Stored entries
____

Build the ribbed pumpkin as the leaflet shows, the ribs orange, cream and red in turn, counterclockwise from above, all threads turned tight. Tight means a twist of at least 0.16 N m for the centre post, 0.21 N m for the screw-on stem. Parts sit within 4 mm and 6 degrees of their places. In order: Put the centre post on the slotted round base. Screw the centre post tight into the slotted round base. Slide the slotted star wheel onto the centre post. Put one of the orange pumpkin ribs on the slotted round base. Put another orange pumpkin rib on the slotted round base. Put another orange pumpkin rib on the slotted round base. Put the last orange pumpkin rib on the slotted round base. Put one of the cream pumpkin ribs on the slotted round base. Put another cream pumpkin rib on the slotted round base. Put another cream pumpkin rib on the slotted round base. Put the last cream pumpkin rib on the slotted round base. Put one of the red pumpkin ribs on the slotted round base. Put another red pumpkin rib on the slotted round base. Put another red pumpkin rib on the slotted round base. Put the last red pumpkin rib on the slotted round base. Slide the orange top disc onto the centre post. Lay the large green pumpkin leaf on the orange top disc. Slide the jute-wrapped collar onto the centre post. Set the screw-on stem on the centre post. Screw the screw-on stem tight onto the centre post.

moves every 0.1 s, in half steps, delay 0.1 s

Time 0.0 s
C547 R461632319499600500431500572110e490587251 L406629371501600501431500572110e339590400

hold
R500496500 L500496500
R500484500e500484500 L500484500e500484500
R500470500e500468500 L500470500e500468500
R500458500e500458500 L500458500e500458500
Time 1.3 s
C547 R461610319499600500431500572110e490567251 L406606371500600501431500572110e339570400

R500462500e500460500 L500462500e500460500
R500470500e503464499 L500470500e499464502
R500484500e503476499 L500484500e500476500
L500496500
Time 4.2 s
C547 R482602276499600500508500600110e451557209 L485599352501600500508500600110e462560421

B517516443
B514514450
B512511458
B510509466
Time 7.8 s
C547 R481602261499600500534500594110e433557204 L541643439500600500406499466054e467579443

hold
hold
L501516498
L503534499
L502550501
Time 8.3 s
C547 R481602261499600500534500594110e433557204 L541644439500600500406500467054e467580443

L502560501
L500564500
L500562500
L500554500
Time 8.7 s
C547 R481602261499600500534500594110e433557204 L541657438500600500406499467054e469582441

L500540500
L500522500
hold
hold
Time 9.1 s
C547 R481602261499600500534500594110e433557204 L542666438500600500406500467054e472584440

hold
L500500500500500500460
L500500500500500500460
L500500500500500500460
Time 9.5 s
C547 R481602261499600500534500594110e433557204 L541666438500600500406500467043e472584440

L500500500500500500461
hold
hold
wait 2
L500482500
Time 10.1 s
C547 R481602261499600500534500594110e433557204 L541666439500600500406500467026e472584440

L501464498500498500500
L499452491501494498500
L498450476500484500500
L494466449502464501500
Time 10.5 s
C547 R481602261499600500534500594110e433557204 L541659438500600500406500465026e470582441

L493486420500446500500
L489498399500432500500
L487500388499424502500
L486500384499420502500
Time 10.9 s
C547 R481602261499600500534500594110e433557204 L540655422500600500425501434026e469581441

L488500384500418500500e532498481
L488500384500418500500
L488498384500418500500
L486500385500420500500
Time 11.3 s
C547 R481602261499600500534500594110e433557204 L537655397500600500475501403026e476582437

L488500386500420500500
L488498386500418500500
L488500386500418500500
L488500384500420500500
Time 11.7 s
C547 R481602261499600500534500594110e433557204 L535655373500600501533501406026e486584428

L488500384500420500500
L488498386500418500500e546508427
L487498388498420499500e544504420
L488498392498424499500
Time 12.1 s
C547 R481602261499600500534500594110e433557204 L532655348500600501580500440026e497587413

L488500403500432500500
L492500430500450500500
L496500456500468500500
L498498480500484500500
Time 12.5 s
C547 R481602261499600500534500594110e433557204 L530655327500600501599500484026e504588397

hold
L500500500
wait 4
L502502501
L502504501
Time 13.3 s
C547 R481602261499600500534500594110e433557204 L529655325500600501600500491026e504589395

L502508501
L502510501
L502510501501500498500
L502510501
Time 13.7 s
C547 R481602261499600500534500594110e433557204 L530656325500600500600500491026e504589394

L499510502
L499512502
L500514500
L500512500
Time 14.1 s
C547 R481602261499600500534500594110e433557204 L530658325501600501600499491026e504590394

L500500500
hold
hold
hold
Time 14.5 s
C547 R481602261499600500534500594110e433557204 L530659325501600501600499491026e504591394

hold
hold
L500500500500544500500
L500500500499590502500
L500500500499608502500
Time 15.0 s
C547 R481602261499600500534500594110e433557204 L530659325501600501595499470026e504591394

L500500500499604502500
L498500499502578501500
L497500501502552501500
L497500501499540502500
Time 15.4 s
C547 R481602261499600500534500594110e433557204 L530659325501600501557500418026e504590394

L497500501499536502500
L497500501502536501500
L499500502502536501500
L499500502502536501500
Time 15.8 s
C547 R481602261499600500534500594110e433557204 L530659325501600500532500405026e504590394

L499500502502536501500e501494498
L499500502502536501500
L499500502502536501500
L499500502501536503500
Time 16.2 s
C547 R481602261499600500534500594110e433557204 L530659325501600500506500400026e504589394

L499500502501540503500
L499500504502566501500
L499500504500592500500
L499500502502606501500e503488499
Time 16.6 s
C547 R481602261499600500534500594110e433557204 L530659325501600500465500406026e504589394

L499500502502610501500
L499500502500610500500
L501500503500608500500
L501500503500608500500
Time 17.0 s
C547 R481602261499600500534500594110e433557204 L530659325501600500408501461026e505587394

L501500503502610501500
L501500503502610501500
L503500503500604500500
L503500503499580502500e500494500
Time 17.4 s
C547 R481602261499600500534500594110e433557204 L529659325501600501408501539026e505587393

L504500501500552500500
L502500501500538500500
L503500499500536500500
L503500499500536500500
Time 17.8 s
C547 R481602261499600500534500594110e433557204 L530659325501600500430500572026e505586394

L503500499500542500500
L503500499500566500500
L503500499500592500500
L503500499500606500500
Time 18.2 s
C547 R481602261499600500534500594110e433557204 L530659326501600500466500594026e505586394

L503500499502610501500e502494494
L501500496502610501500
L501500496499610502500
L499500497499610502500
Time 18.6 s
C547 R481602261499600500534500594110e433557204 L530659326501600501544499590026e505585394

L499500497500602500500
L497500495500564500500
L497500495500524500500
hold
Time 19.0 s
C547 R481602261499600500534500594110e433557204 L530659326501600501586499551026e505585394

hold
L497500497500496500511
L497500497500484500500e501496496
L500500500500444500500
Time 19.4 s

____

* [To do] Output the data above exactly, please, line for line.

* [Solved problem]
Build the ribbed pumpkin as the leaflet shows, the ribs orange, cream and red in turn, counterclockwise from above, all threads turned tight. Tight means a twist of at least 0.16 N m for the centre post, 0.21 N m for the screw-on stem. Parts sit within 4 mm and 6 degrees of their places. In order: Put the centre post on the slotted round base. Screw the centre post tight into the slotted round base. Slide the slotted star wheel onto the centre post. Put one of the orange pumpkin ribs on the slotted round base. Put another orange pumpkin rib on the slotted round base. Put another orange pumpkin rib on the slotted round base. Put the last orange pumpkin rib on the slotted round base. Put one of the cream pumpkin ribs on the slotted round base. Put another cream pumpkin rib on the slotted round base. Put another cream pumpkin rib on the slotted round base. Put the last cream pumpkin rib on the slotted round base. Put one of the red pumpkin ribs on the slotted round base. Put another red pumpkin rib on the slotted round base. Put another red pumpkin rib on the slotted round base. Put the last red pumpkin rib on the slotted round base. Slide the orange top disc onto the centre post. Lay the large green pumpkin leaf on the orange top disc. Slide the jute-wrapped collar onto the centre post. Set the screw-on stem on the centre post. Screw the screw-on stem tight onto the centre post.

moves every 0.1 s, in half steps, delay 0.1 s

Time 0.0 s
C547 R461632319499600500431500572110e490587251 L406629371501600501431500572110e339590400

hold
R500496500 L500496500
R500484500e500484500 L500484500e500484500
R500470500e500468500 L500470500e500468500
R500458500e500458500 L500458500e500458500
Time 1.3 s
C547 R461610319499600500431500572110e490567251 L406606371500600501431500572110e339570400

R500462500e500460500 L500462500e500460500
R500470500e503464499 L500470500e499464502
R500484500e503476499 L500484500e500476500
L500496500
Time 4.2 s
C547 R482602276499600500508500600110e451557209 L485599352501600500508500600110e462560421

B517516443
B514514450
B512511458
B510509466
Time 7.8 s
C547 R481602261499600500534500594110e433557204 L541643439500600500406499466054e467579443

hold
hold
L501516498
L503534499
L502550501
Time 8.3 s
C547 R481602261499600500534500594110e433557204 L541644439500600500406500467054e467580443

L502560501
L500564500
L500562500
L500554500
Time 8.7 s
C547 R481602261499600500534500594110e433557204 L541657438500600500406499467054e469582441

L500540500
L500522500
hold
hold
Time 9.1 s
C547 R481602261499600500534500594110e433557204 L542666438500600500406500467054e472584440

hold
L500500500500500500460
L500500500500500500460
L500500500500500500460
Time 9.5 s
C547 R481602261499600500534500594110e433557204 L541666438500600500406500467043e472584440

L500500500500500500461
hold
hold
wait 2
L500482500
Time 10.1 s
C547 R481602261499600500534500594110e433557204 L541666439500600500406500467026e472584440

L501464498500498500500
L499452491501494498500
L498450476500484500500
L494466449502464501500
Time 10.5 s
C547 R481602261499600500534500594110e433557204 L541659438500600500406500465026e470582441

L493486420500446500500
L489498399500432500500
L487500388499424502500
L486500384499420502500
Time 10.9 s
C547 R481602261499600500534500594110e433557204 L540655422500600500425501434026e469581441

L488500384500418500500e532498481
L488500384500418500500
L488498384500418500500
L486500385500420500500
Time 11.3 s
C547 R481602261499600500534500594110e433557204 L537655397500600500475501403026e476582437

L488500386500420500500
L488498386500418500500
L488500386500418500500
L488500384500420500500
Time 11.7 s
C547 R481602261499600500534500594110e433557204 L535655373500600501533501406026e486584428

L488500384500420500500
L488498386500418500500e546508427
L487498388498420499500e544504420
L488498392498424499500
Time 12.1 s
C547 R481602261499600500534500594110e433557204 L532655348500600501580500440026e497587413

L488500403500432500500
L492500430500450500500
L496500456500468500500
L498498480500484500500
Time 12.5 s
C547 R481602261499600500534500594110e433557204 L530655327500600501599500484026e504588397

hold
L500500500
wait 4
L502502501
L502504501
Time 13.3 s
C547 R481602261499600500534500594110e433557204 L529655325500600501600500491026e504589395

L502508501
L502510501
L502510501501500498500
L502510501
Time 13.7 s
C547 R481602261499600500534500594110e433557204 L530656325500600500600500491026e504589394

L499510502
L499512502
L500514500
L500512500
Time 14.1 s
C547 R481602261499600500534500594110e433557204 L530658325501600501600499491026e504590394

L500500500
hold
hold
hold
Time 14.5 s
C547 R481602261499600500534500594110e433557204 L530659325501600501600499491026e504591394

hold
hold
L500500500500544500500
L500500500499590502500
L500500500499608502500
Time 15.0 s
C547 R481602261499600500534500594110e433557204 L530659325501600501595499470026e504591394

L500500500499604502500
L498500499502578501500
L497500501502552501500
L497500501499540502500
Time 15.4 s
C547 R481602261499600500534500594110e433557204 L530659325501600501557500418026e504590394

L497500501499536502500
L497500501502536501500
L499500502502536501500
L499500502502536501500
Time 15.8 s
C547 R481602261499600500534500594110e433557204 L530659325501600500532500405026e504590394

L499500502502536501500e501494498
L499500502502536501500
L499500502502536501500
L499500502501536503500
Time 16.2 s
C547 R481602261499600500534500594110e433557204 L530659325501600500506500400026e504589394

L499500502501540503500
L499500504502566501500
L499500504500592500500
L499500502502606501500e503488499
Time 16.6 s
C547 R481602261499600500534500594110e433557204 L530659325501600500465500406026e504589394

L499500502502610501500
L499500502500610500500
L501500503500608500500
L501500503500608500500
Time 17.0 s
C547 R481602261499600500534500594110e433557204 L530659325501600500408501461026e505587394

L501500503502610501500
L501500503502610501500
L503500503500604500500
L503500503499580502500e500494500
Time 17.4 s
C547 R481602261499600500534500594110e433557204 L529659325501600501408501539026e505587393

L504500501500552500500
L502500501500538500500
L503500499500536500500
L503500499500536500500
Time 17.8 s
C547 R481602261499600500534500594110e433557204 L530659325501600500430500572026e505586394

L503500499500542500500
L503500499500566500500
L503500499500592500500
L503500499500606500500
Time 18.2 s
C547 R481602261499600500534500594110e433557204 L530659326501600500466500594026e505586394

L503500499502610501500e502494494
L501500496502610501500
L501500496499610502500
L499500497499610502500
Time 18.6 s
C547 R481602261499600500534500594110e433557204 L530659326501600501544499590026e505585394

L499500497500602500500
L497500495500564500500
L497500495500524500500
hold
Time 19.0 s
C547 R481602261499600500534500594110e433557204 L530659326501600501586499551026e505585394

hold
L497500497500496500511
L497500497500484500500e501496496
L500500500500444500500
Time 19.4 s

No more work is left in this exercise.